As a direct result of the United States’ closeness to the West African Ebola outbreak, the United States has arguably the best containment and treatment procedures for a future Ebola epidemic not just for American cases, but those of foreign nations as well. Operation United Assistance saw 4000 American troops being sent to West Africa to build treatment centers to combat the epidemic. Every soldier had to undergo a mandatory 21 day quarantine upon arrival. The CDC implemented guidelines to hospitals on what equipment to use and how to train personnel. Although the United States acknowledges the guidelines were not as comprehensive as they could have been, we fully support enhancing these guidelines and applying them to all nations. Additionally, the CDC developed two sets of teams identified as CERT (CDC Ebola Response Team) and FAST (Facility Assessment and Support Teams). CERT teams can be sent to hospitals that have a patient infected with Ebola and FAST teams are sent to trains hospitals that express interest in treating Ebola patients. In 2014, JFK, Neward, O’Hare, Dulles, and Hartsfield-Jackson International Airports screened passengers for fever as they consist of 94% of travel from Africa into America and Homeland Security made it mandatory from passengers from West African countries to travel through those airports. Lastly, many states in the United States made a 21 day quarantine mandatory for all people who had direct contact with Ebola patients, even if asymptomatic. If the current outbreak in Kivu were to expand the United States would look favorably upon reinstating that policy on the federal level.

Regardless of how effective containment methods may be, we must prepare for cases that slip through the cracks. The United States has the capacity to isolate and manage 11 patients in 4 separate biocontainment units across the country. This number may not seem like much, because it isn’t. The United States only created as many containment wards as we needed in 2014, and we are wholeheartedly behind creating dozens more if the Kivu crisis worsens. What is arguably more important though is the development of treatments for Ebola. Two experimental treatments already exist: the antiviral drug brincidofovir, which was given to Duncan, Mukpo, and Spencer, and the transfusion of plasma from Ebola survivors as a form of passive immunotherapy. The World Health Organization has already expressed interest in the deployment of plasma transfusions into affected countries and the United States is willing to contribute resources to assist in doing so.
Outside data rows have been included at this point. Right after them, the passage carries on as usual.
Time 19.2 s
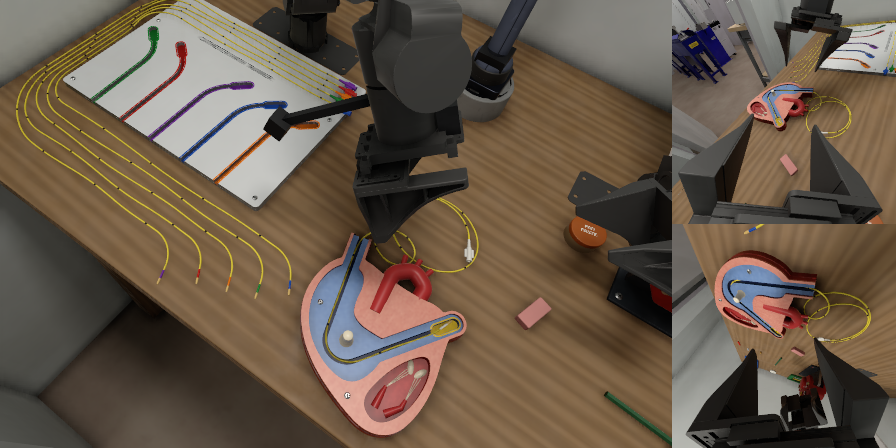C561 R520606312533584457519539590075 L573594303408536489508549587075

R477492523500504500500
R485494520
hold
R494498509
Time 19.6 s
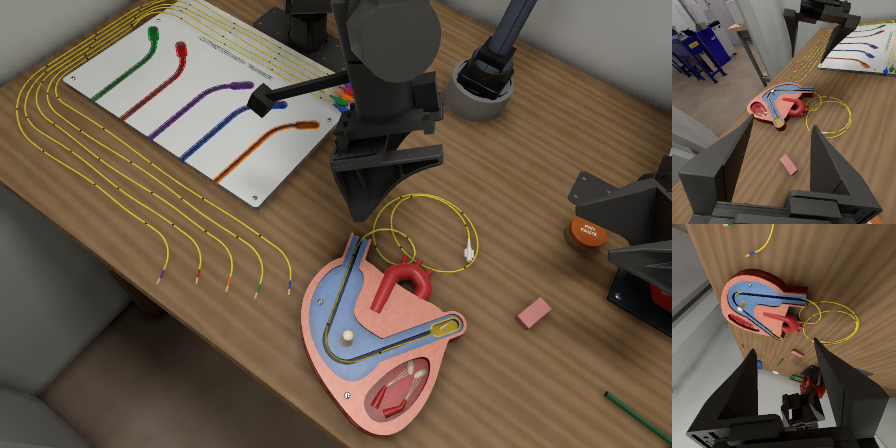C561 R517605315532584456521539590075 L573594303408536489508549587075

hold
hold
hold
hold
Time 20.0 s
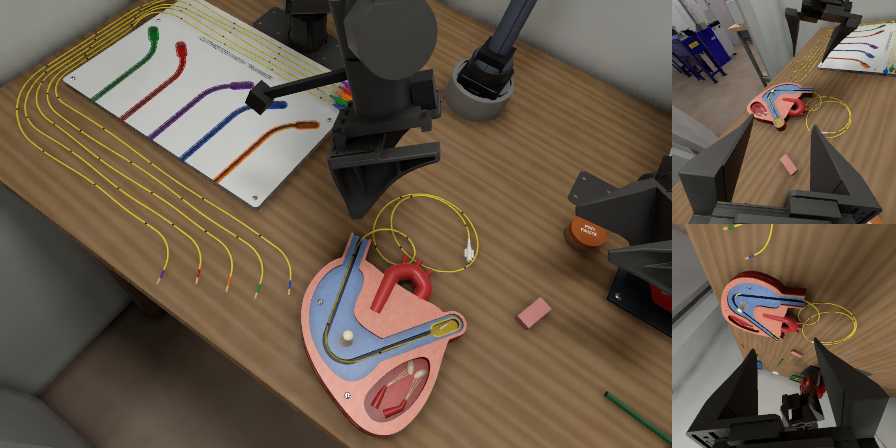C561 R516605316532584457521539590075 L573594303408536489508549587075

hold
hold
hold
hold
Based on all the aforementioned information, the United States recommends a holistic course of action to combat this dire public health threat. First, resources, both human and monetary, must be contributed to contain Ebola in the Democratic Republic of the Congo. This includes the stopping of Ebola at points of entry in other nations. This first step is the most critical as once the virus escapes to more developed and urbanized areas, its spread will accelerate. Second, the public must be accurate educated on the scope of the Ebola outbreak overseas and their realistic risk of contracting Ebola. Misinformation and mass hysteria must be avoided to not impede the government action of any nation. Lastly, funding must be approved to further test existing treatments and develop new treatments. Rigorous guidelines must be put in place before any treatment is deployed to the affected areas so resources are not wasted on ineffective drugs.

 

The delegation of the United States is looking forward to cooperating with all delegates knowing that children are the future of our planet, and the insecurity of their nutrition is a crisis that affects all nations.